The parser is a more complex beast, but its basic operation is as follows: as it reads the stream of tokens, it looks at the next one and uses this token to make a guess at what the user is intending; that is, if it sees the "sphere" keyword, it calls the "parseSphere" method. Thus, it is important that any extensions that you make to the language be easily recognizable by a single token. There are a number of helper functions in the parser, like "parseVec3f" and "parseScalar", that can take care of many of the dirty details for you, so that you can focus on the higher-level language.

Now I'll include a couple of sample modifications to the raytracer.

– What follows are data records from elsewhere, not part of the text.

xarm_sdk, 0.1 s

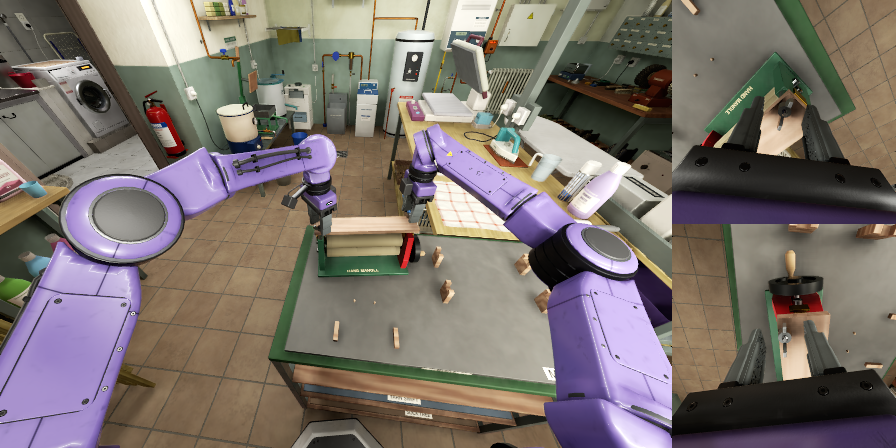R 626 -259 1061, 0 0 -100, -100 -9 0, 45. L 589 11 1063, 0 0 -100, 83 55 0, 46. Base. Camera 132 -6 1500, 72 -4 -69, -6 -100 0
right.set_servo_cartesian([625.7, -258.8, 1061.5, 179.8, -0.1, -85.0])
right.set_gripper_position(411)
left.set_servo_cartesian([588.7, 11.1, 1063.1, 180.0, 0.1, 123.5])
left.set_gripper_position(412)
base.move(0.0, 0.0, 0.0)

Suppose for of all that we want to add a new primitive, the "pseudosphere". The first thing we need to do is open up Token.h and find the enum listing all the token types. We can add the symbol "PSEUDOSPHERE" to the end of this list as follows:

enum SYMBOL {
  PSEUDOSPHERE  // <-- new token goes here

Now we need to open up Token.cpp and add the pseudosphere to the two lookup tables:

tokenNames[ PSEUDOSPHERE ] = "pseudosphere";
reservedWords[ "pseudosphere" ] = PSEUDOSPHERE;

Now, finally, we can add the new primitive to Parser.{h,cpp}. The best way to go about this is to look at how existing primitives are handled (sphere, box, etc.) and copy that code. It should also be noted that in order to parse a new kind of primitive, you should add dispatching for that primitive to the parseScene, parseTransformableElement, and parseGeometry functions, which is fairly self-explanatory.

Now, suppose you want to add a new attribute to a material. You would start by making the same modifications to the Token class as above. In Parser.cpp, however, you would find that the only function you actually need to modify is parseMaterial(); depending on the type of parameter, a call to parseScalarMaterialParameter() or parseVec3fMaterialParameter() should do the trick.